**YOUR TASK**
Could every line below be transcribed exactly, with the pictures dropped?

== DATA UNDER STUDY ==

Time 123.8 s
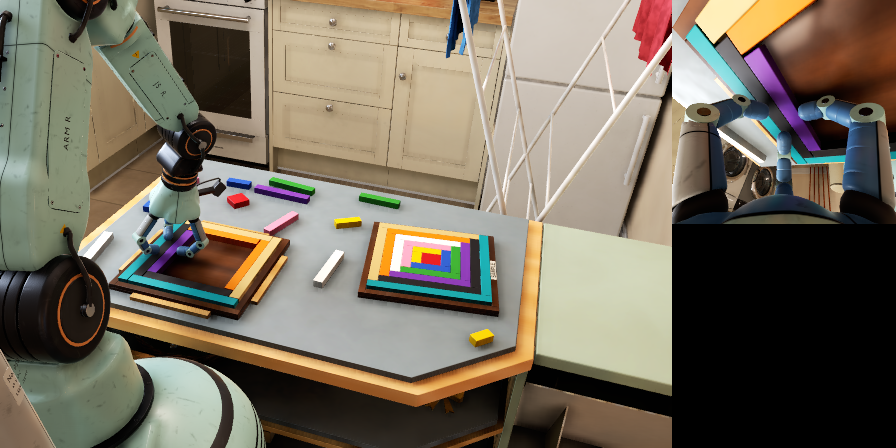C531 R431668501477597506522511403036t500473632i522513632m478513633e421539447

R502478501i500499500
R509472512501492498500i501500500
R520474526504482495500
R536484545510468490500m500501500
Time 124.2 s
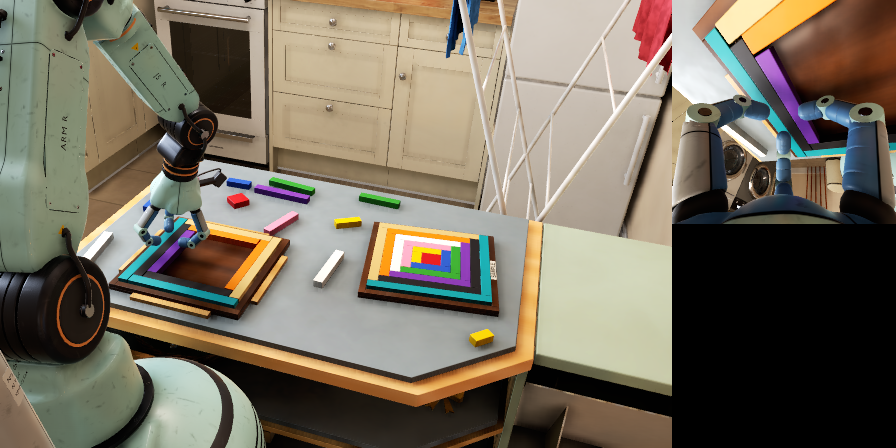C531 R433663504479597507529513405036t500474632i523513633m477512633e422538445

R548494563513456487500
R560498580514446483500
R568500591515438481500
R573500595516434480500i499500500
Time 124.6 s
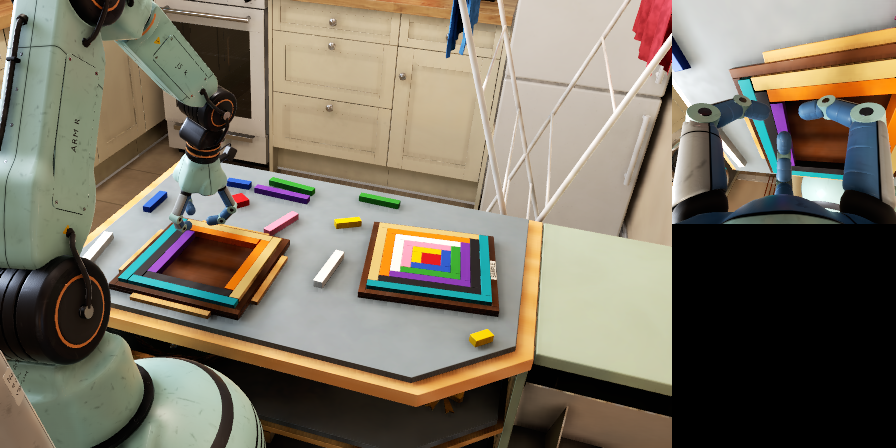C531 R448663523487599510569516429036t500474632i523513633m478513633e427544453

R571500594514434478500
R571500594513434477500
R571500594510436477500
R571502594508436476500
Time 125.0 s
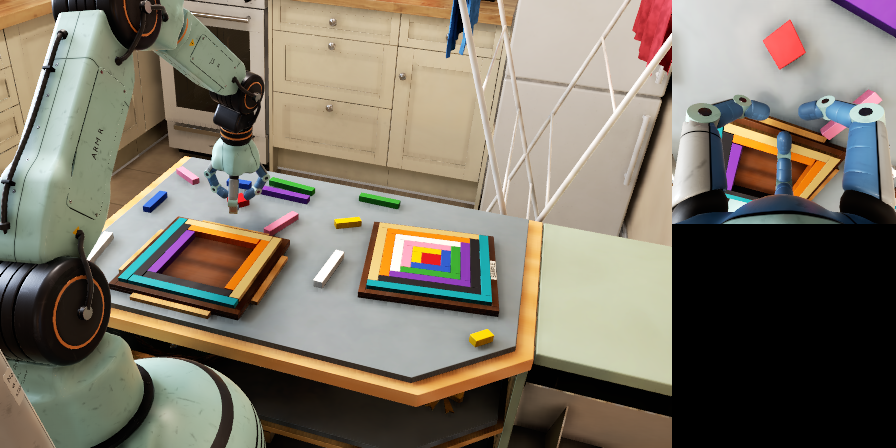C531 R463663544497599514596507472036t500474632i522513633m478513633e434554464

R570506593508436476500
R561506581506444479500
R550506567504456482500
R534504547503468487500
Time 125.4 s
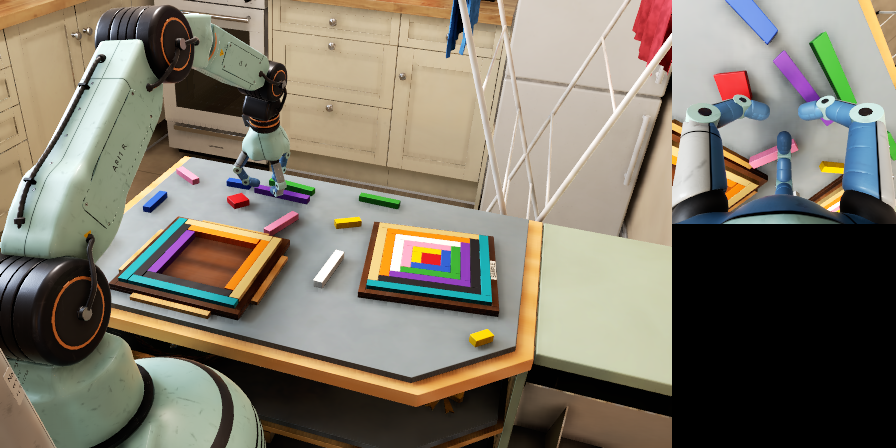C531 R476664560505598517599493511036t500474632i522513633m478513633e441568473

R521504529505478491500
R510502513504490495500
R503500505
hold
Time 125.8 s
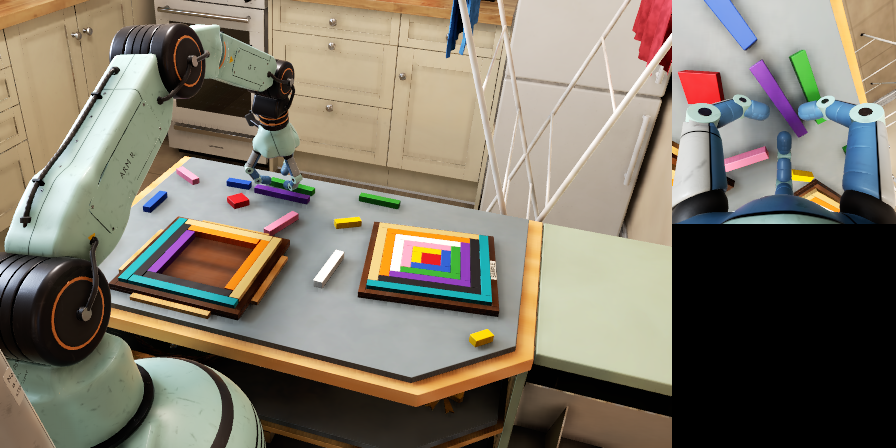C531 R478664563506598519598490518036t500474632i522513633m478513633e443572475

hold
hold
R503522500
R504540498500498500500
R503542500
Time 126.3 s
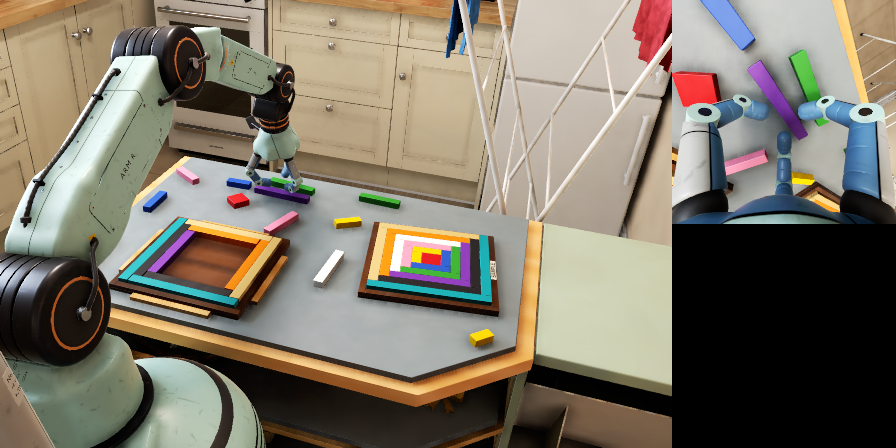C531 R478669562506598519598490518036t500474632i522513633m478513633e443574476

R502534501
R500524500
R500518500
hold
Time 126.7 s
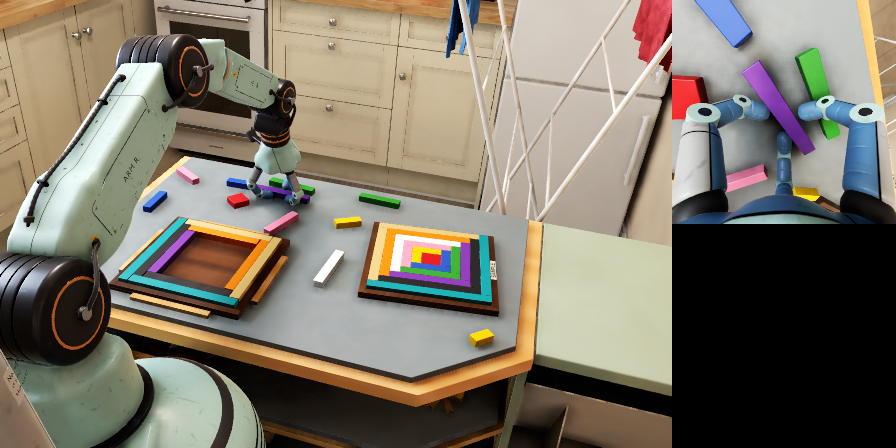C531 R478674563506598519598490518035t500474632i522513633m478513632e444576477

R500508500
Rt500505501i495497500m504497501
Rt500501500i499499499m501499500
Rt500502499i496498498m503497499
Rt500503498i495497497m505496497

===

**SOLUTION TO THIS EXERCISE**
Time 123.8 s
C531 R431668501477597506522511403036t500473632i522513632m478513633e421539447

R502478501i500499500
R509472512501492498500i501500500
R520474526504482495500
R536484545510468490500m500501500
Time 124.2 s
C531 R433663504479597507529513405036t500474632i523513633m477512633e422538445

R548494563513456487500
R560498580514446483500
R568500591515438481500
R573500595516434480500i499500500
Time 124.6 s
C531 R448663523487599510569516429036t500474632i523513633m478513633e427544453

R571500594514434478500
R571500594513434477500
R571500594510436477500
R571502594508436476500
Time 125.0 s
C531 R463663544497599514596507472036t500474632i522513633m478513633e434554464

R570506593508436476500
R561506581506444479500
R550506567504456482500
R534504547503468487500
Time 125.4 s
C531 R476664560505598517599493511036t500474632i522513633m478513633e441568473

R521504529505478491500
R510502513504490495500
R503500505
hold
Time 125.8 s
C531 R478664563506598519598490518036t500474632i522513633m478513633e443572475

hold
hold
R503522500
R504540498500498500500
R503542500
Time 126.3 s
C531 R478669562506598519598490518036t500474632i522513633m478513633e443574476

R502534501
R500524500
R500518500
hold
Time 126.7 s
C531 R478674563506598519598490518035t500474632i522513633m478513632e444576477

R500508500
Rt500505501i495497500m504497501
Rt500501500i499499499m501499500
Rt500502499i496498498m503497499
Rt500503498i495497497m505496497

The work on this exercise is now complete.